Но он вспомнил, что в то утро, когда он бросился за доктором, а другой остался с ней один, что тогда у него явилось неудержимое желание сказать Хельге Граму то, что он знал… и сказать это так, чтобы сердце того превратилось в золу, как его собственное в те минуты.

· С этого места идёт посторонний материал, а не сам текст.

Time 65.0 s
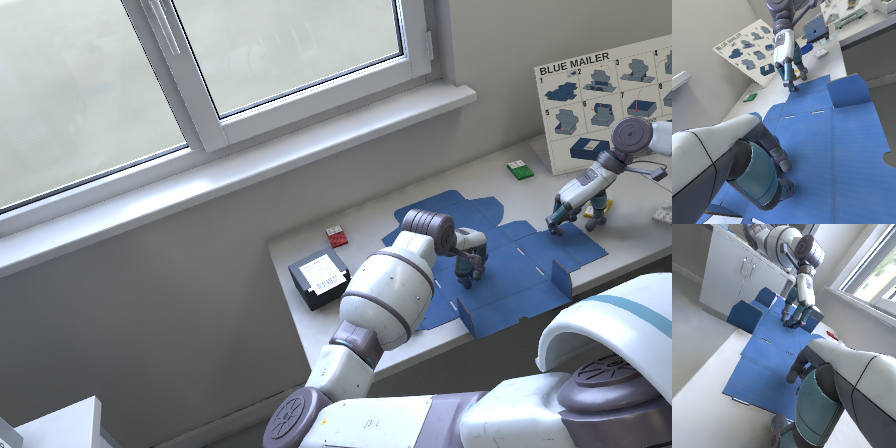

Но в последующие дни это желание совершенно умерло в нем; все, что он знал, стало тайной между ним и умершей. Это стало тайной их любви. А Хельге Грам был случайный, посторонний человек, и у Гуннара не было больше никакого желания мстить ему. Не чувствовал он к нему и сострадания, видя его горе и его ужас перед непостижимым.
Все произошло только потому, что Йенни была такова, какова она была по натуре. И он, Гуннар, вначале не понимал ее. Он думал, что она дерево, которое пустит глубокие корни и укрепится в почве, тогда как Йенни была нежным цветком, тянувшимся к свету и солнцу. И для него будет вечным горем, что он увидел это слишком поздно. Когда стебель цветка надломится, то он уже не выпрямляется больше.
И она умерла. Гуннара потрясли глухие рыдания.
Он вспомнил, как он в то утро ходил по террасе над ее головой, а она умирала… Он смутно припоминал, что он был во власти бешенства. Он был вне себя от злобы против нее за то, что она могла так поступить. Ведь он умолял ее позволить ему отнести ее на руках от края пропасти, над которой она стояла… А она бросилась в бездну у него же на глазах. Когда он увидел ее мертвой, им снова овладел припадок бешенства за то, что она убила себя. Ведь он простил бы ее, он, все равно, не отпустил бы ее от себя… помог бы ей… и любил бы ее, несмотря ни на что.
– О, Йенни, Йенни, зачем ты сделала это! – повторял он про себя.
В нескольких шагах от него росли в траве красные анемоны. Когда он приподнял с могилы голову, его взгляд упал на эти цветы. Как-то машинально он встал и сорвал несколько цветов.
Весна, весна!
Он вспомнил, как в один прекрасный весенний день ездил вместе с Йенни в Витербо. И снова его потрясли рыдания.
Гуннар Хегген не сознавал, что он в своем беспредельном отчаянии поднял руки к небу и говорил вполголоса с самим собой. Анемоны он держал в правой руке, но он и этого не сознавал.
Продолжая шептать что-то и прижимая к груди анемоны, он медленно повернулся и пошел к темной кипарисовой роще.
Примечания
1. Альмквист Карл (1793–1866) – шведский писатель.
2. Виски с содовой водой.
3. Ульстер – род верхней одежды, в виде пальто с широкой спинкой, стянутой хлястиком.